The question then, during a period of geopolitical conflict, is not whether disruption will occur, but how quickly and smoothly systems can adapt when it does. At Brink’s, our approach to this particular challenge is anchored in three core principles: Infrastructure, diversification, and visibility.
Infrastructure is the foundation of resilience. A globally distributed network of high-security facilities across major trade hubs ensures continuity by allowing rapid shifts when disruptions occur. Whether that is in the UAE, Switzerland, Singapore, or the United States, these facilities enable valuable commodities to be securely stored, repositioned, and mobilised as conditions evolve. In an unpredictable environment, the ability to absorb shocks and shift assets quickly without compromising security or compliance is crucial.

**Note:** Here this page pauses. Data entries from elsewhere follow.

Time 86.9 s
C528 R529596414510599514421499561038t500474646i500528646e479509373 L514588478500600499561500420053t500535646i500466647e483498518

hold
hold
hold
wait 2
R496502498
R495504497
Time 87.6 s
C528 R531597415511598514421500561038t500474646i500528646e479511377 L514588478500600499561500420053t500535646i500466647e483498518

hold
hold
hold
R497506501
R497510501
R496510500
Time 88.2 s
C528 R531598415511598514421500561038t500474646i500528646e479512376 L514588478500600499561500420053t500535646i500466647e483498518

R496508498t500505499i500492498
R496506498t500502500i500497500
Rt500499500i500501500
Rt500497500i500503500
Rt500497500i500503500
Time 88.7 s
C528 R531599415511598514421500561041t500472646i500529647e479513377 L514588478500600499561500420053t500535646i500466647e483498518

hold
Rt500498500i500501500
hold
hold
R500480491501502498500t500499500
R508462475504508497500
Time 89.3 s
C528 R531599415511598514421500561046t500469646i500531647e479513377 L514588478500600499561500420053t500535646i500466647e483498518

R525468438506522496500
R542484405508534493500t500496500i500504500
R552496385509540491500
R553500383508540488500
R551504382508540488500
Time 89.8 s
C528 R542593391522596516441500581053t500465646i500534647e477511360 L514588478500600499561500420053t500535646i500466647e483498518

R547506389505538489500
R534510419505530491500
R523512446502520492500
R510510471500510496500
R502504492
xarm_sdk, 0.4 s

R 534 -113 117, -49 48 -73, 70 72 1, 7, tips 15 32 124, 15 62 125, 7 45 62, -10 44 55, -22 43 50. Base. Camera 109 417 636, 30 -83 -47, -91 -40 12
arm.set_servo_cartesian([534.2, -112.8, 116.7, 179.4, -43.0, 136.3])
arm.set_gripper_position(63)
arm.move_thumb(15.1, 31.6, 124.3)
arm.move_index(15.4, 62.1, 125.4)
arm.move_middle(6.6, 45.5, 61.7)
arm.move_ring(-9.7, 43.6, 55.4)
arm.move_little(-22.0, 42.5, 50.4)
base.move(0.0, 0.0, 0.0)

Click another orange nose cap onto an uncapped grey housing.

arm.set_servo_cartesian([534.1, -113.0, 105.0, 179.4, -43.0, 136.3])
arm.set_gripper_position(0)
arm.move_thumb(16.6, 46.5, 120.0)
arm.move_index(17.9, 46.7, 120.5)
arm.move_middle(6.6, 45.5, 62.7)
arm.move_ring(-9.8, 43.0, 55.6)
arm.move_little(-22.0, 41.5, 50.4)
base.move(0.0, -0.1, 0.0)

Diversification ensures flow flexibility. Traditional logistics models, often optimised for efficiency along fixed corridors, are no longer sufficient. Today’s operating environment demands multi-route, multi-modal strategies that allow shipments to be rerouted rapidly when disruptions occur. By integrating storage and transport into a single, coordinated system, it becomes possible to maintain continuity even as specific routes or markets face constraints.
Visibility, however, is what brings resilience into focus. Real-time monitoring across operations provides the situational awareness needed to anticipate risks and respond proactively. Through centralised platforms, our teams maintain continuous oversight of shipments, facilities, and transport networks. This level of transparency goes far deeper than simply tracking assets; it is about enabling faster, more informed decision-making in moments where timing is critical.
The UAE offers a compelling example of how these principles come together in practice. As one of the most stable and strategically positioned logistics hubs in the world, the Emirates has built an ecosystem defined by advanced infrastructure, strong regulatory frameworks, and deep connectivity across global trade corridors. In many respects, operations remained business as usual throughout these past couple of months. Yet this continuity is not accidental; it is the result of deliberate investment in systems designed to withstand disruption — even when the country found itself pulled into what might yet be one of the most consequential conflicts in recent history.
Beyond transport, the scope of secure logistics continues to expand. From safeguarding high-value assets at major international exhibitions to ensuring the uninterrupted availability of cash through extensive ATM networks, resilience must be embedded across the entire financial ecosystem. In markets such as India, innovation is also reshaping how cash and digital systems interact, creating new models that enhance both security and accessibility.
None of this happens in isolation. Secure logistics operates within a broader framework that depends on close coordination with regulators, customs authorities, and law enforcement agencies. These partnerships are essential to maintaining compliant, uninterrupted cross-border flows, particularly during periods of heightened geopolitical tension.
What we are witnessing today is a broader transformation in how the logistics sector approaches risk. The emphasis is moving from efficiency to adaptability, from linear supply chains to dynamic, interconnected networks. Resilience, flexibility, and visibility are now considered non-negotiables.
Global trade will continue to evolve, shaped by shifting geopolitical dynamics and emerging economic corridors. But one constant will remain: The need for trust. It is only with this that assets will move securely, that systems will hold under pressure, and that continuity will be maintained.
In the end, the true measure of a network — be it global finance, logistics, or indeed telecommunications — is not how it performs when conditions are stable, but how effectively it responds when they are not.